A PEC da Blindagem, aprovada pela Câmara dos Deputados e em análise pelo Senado Federal, reacende o debate até que ponto o Parlamento legisla em nome da sociedade ou em defesa de si mesmo. A proposta escancara a disposição dos deputados em aprovar regras que ampliam sua própria proteção jurídica, recolocando as previsões legais para resguardar parlamentares de perseguições políticas no pós-ditadura, mas que, depois, foi alterado em 2001 para reequilibrar o papel dos poderes.
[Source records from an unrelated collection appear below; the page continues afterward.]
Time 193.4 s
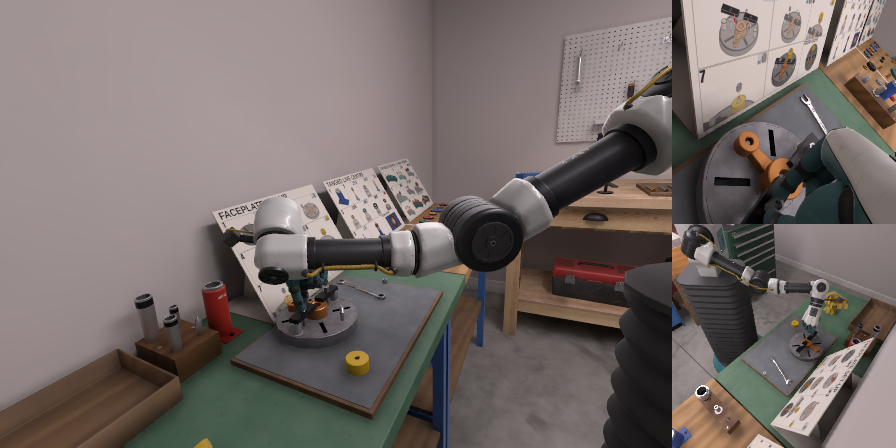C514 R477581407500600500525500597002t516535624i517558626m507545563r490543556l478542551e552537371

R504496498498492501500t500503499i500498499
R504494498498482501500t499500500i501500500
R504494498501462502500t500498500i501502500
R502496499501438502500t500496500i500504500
Desde 1988, deputados e senadores já dispunham de garantias especiais: julgamento pelo Supremo Tribunal Federal (STF), imunidade por opiniões e votos, e prisão apenas em flagrante de crime inafiançável, condicionada à decisão da própria Casa legislativa. Essas salvaguardas, fruto do receio de perseguições, foram ajustadas em 2001 pela Emenda Constitucional nº 35, que retirou a exigência de autorização prévia do Congresso para abertura de processos criminais, ainda que mantida a possibilidade de sustação do processo e do prazo da prescrição. O objetivo era claro: equilibrar poderes e dar maior autonomia ao Judiciário.
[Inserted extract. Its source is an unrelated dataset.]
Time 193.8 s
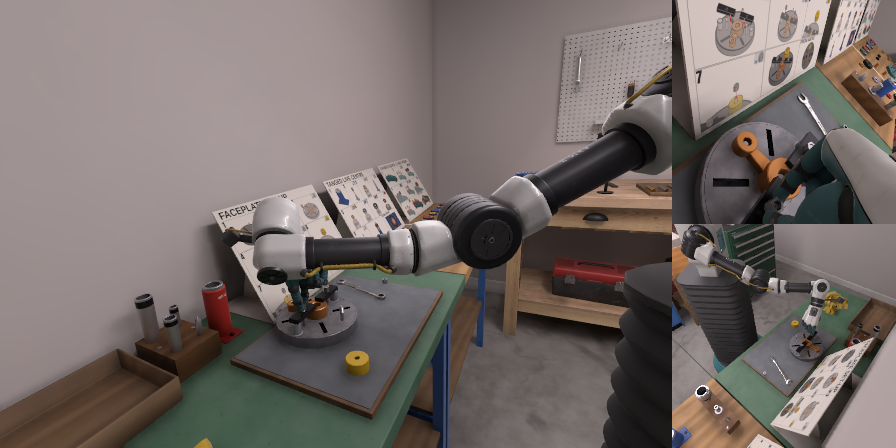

A PEC 3/2021, porém, caminha para um retrocesso judicial, criando uma casta de privilegiados e acima da lei, desvirtuando o princípio constitucional da igualdade perante a lei. Sob o argumento de reforçar prerrogativas parlamentares, o texto aprovado no dia 17.09 exige que a Casa respectiva autorize, por voto secreto e maioria absoluta, qualquer prisão ou processo contra seus membros. Além disso, amplia o foro privilegiado ao incluir presidentes nacionais de partidos políticos entre aqueles que devem ser julgados pelo STF.
O discurso oficial é o de proteger parlamentares de perseguições políticas e assegurar o livre exercício do mandato. Mas, na prática, a PEC consolida uma blindagem ampla, em momento de relação tensa entre Legislativo e Judiciário e em meio a denúncias de mau uso de verbas parlamentares. O foro privilegiado, que em sua origem buscava conter abusos, agora ressurge como mecanismo para conter investigações legítimas, inclusive relacionadas à corrupção.
Se a Emenda nº 35 de 2001 havia representado um passo no combate à impunidade, a PEC 3/2021 parece dar um salto para trás. Ao retirar a suspensão da prescrição durante o mandato, a proposta abre caminho para que processos se arrastem até a perda de prazo legal, enfraquecendo a responsabilização de parlamentares e a institucionalização da impunidade.
A PEC da Blindagem revela mais do que a disputa entre Legislativo e Judiciário: mostra um Parlamento preocupado em proteger a si mesmo, enquanto temas de interesse direto da população permanecem à margem. A pergunta que fica é inevitável: o Congresso legisla para o país ou para seus próprios membros? Se o sistema político se fecha em torno de uma blindagem, resta saber quem defenderá e lutará pelos interesses da população.